Tarzan: the Greystoke Legacy Under Siege
- Cover of first edition
- Author: Ralph N. Laughlin, Ann E. Johnson
- Illustrator: Mike Grell
- Cover artist: Tom Gianni
- Language: English
- Series: The Wild Adventures of Tarzan
- Genre: Adventure novel
- Publisher: Edgar Rice Burroughs, Inc.
- Publication date: 2017
- Publication place: United States
- Media type: Print (paperback)
- Pages: 330
- ISBN: 978-1-945462-07-8
- Preceded by: Tarzan Trilogy

= Tarzan: The Greystoke Legacy Under Siege =

2017 novel by Ralph N. Laughlin and Ann E. Johnson

Tarzan: the Greystoke Legacy Under Siege is a novel written by Ralph N. Laughlin and Ann E. Johnson featuring Edgar Rice Burroughs's jungle hero Tarzan. It is the fourth volume in The Wild Adventures of Tarzan, a series of new works authorized and licensed by Edgar Rice Burroughs, Inc. It was first published by Edgar Rice Burroughs, Inc. in May 2017 in trade paperback, with a hardcover edition following in June of the same year.

==Plot==
In the 1980s the Greystoke Trust, a worldwide financial conglomerate founded on the fortune amassed by Tarzan from the treasure of the lost city of Opar, is under siege. Jonathan Clayton, fourth-generation heir to the trust, is returning to Africa on business when his plane is shot down and crashes in the jungle. The family compound there has been overrun and pillaged by an unknown mercenary force. Jon's crippled father Jackie, head of the trust, is accused of corrupt practices and put on trial.
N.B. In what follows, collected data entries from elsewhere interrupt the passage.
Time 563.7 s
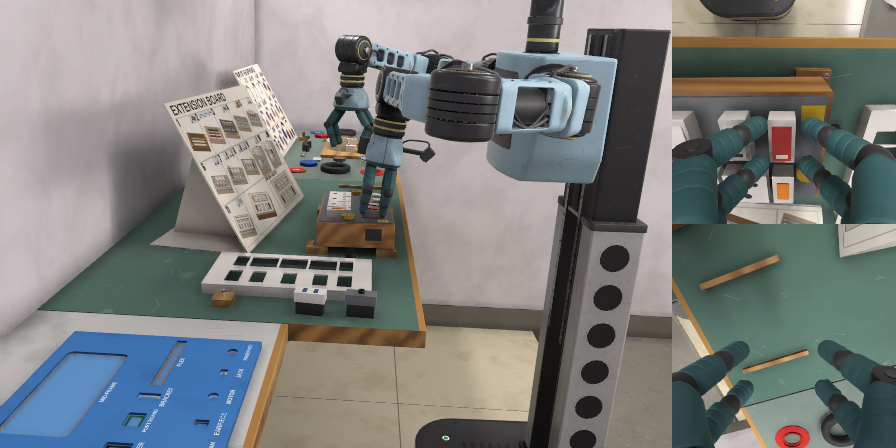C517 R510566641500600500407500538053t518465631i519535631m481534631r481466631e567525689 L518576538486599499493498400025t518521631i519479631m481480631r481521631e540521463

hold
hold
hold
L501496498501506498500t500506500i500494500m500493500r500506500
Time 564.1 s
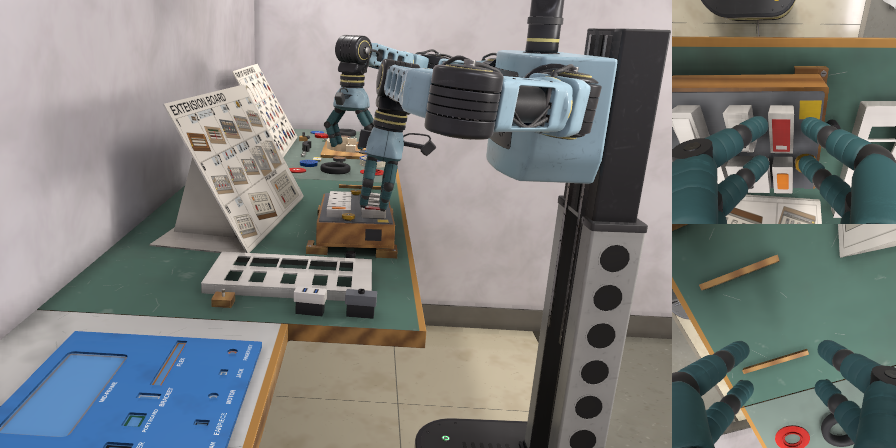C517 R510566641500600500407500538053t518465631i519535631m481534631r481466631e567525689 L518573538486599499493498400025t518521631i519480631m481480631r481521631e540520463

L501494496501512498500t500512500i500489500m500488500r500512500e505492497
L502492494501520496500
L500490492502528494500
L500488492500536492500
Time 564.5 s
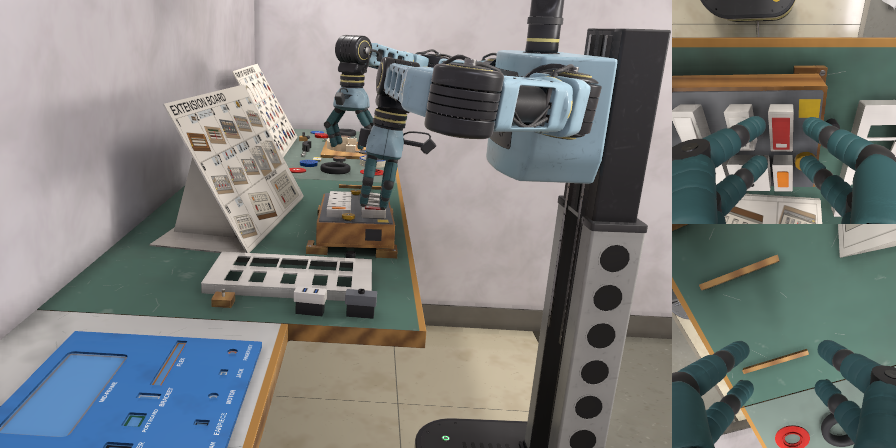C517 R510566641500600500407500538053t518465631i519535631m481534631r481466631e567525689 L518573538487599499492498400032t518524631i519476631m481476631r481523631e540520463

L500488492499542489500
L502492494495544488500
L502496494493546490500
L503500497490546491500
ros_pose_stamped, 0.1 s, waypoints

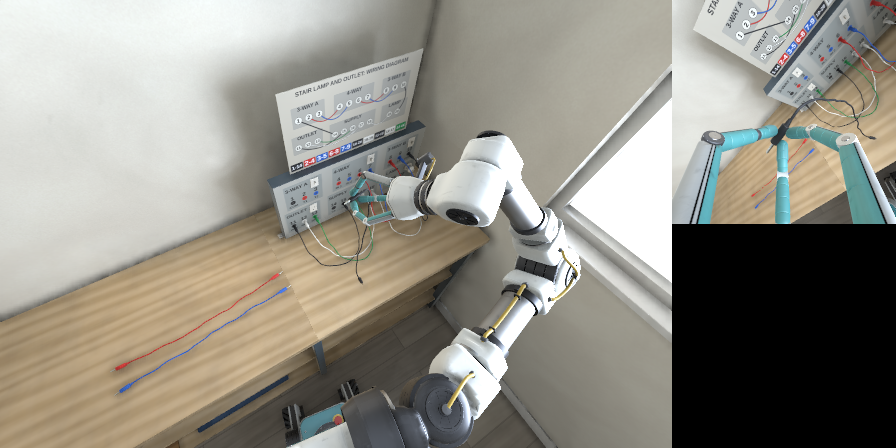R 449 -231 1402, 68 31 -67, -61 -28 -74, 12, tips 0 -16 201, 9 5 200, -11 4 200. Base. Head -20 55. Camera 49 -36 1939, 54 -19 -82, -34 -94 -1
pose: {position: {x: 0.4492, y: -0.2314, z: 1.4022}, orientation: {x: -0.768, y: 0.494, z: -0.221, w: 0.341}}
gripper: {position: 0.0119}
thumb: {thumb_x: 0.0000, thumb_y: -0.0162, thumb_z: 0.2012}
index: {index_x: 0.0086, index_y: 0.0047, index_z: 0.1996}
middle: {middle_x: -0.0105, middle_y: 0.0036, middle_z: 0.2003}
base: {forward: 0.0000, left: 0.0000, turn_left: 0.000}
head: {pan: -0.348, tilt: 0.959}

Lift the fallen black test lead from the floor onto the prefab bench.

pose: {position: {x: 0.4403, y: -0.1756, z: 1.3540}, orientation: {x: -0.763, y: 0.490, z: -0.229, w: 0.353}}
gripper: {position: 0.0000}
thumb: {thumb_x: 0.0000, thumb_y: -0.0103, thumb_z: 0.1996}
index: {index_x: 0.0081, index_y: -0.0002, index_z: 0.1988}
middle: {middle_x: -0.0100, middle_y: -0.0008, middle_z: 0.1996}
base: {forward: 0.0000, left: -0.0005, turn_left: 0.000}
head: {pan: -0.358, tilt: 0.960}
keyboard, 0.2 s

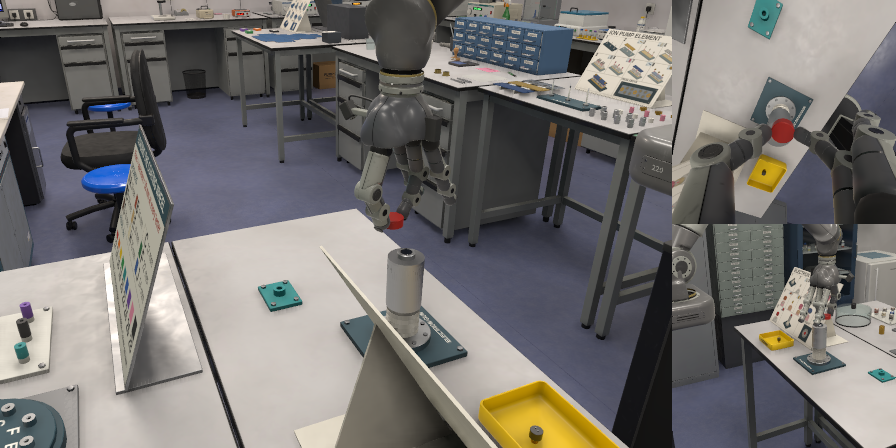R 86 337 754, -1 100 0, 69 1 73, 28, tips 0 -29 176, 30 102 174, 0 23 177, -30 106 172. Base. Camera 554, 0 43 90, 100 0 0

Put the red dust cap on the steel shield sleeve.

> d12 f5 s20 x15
His grandfather Jack (Korak) is accused of the murder of Dian Fossey, having been the last known person to see her alive. Jon's great-grandparents Tarzan and Jane are missing. As Jon struggles to survive in the wilderness, a plot hatched by an old family enemy enmeshes all four generations of his family, including Tarzan himself, unfolds in locations as diverse as Africa, England, the Himalayas, Paris, Moscow, and Washington, D.C.